Well, silica anyhow. A couple of agricultural scientists from Southern Cross University in Australia figure that particular grass crops, like wheat and sorghum (pictured), can lock away some of those excessive carbon atoms we’re so alarmed about.

Apparently microscopic balls of silica, bind to the plant's cells as they draw up minerals up from the soil. They are thought to make the plant stronger while protecting it from disease. Known as phytoliths, or plantstones these silica balls also trap scraps of plant material and thus carbon. And what’s more they are considered near indestructible.

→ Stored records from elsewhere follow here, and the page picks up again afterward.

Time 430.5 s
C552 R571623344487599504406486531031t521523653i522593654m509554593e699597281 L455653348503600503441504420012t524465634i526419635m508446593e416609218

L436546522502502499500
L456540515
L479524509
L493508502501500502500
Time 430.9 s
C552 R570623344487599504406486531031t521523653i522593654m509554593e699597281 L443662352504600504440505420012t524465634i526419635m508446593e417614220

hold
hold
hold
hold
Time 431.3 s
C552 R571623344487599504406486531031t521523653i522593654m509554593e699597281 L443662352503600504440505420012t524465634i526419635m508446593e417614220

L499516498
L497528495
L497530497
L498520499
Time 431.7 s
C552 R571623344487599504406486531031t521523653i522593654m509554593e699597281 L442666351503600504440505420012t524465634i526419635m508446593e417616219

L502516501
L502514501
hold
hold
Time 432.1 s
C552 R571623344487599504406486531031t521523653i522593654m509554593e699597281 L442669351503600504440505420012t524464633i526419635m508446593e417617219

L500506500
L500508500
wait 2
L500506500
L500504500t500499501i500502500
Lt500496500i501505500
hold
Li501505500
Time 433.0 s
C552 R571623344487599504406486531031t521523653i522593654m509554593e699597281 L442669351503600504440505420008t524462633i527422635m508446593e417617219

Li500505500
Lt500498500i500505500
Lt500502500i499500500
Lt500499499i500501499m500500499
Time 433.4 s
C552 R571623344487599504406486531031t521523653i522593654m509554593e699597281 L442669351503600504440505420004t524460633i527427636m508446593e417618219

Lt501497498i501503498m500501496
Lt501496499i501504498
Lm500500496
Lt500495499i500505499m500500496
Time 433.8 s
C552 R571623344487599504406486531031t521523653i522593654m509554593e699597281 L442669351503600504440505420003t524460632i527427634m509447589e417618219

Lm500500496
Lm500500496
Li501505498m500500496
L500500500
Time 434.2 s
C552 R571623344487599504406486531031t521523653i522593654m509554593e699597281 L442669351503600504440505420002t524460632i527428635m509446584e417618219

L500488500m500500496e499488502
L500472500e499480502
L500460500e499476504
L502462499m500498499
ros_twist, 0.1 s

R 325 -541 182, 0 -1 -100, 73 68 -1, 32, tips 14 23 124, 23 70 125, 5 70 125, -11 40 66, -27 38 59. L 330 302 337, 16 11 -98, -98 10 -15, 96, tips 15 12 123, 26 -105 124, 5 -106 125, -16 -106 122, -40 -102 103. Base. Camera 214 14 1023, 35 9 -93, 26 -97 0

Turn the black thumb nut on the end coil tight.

So when the plant dies the plantstones find themselves back in the soil locking up carbon for what is believed to be thousands of years.

What the researchers are hoping to unearth is which is which strains of crop are the most effective at this neat trick. To date wheat and sorghum seem to be able to both provide a crop yield and sequester carbon. ::New Scientist, via Sydney Morning Herald

Comments (2)

All plants are made of carbon.

They're solar powered, self-replicating, self-repairing, water and soil cleaning, autonomous "machines".

But when they die the carbon gets released again.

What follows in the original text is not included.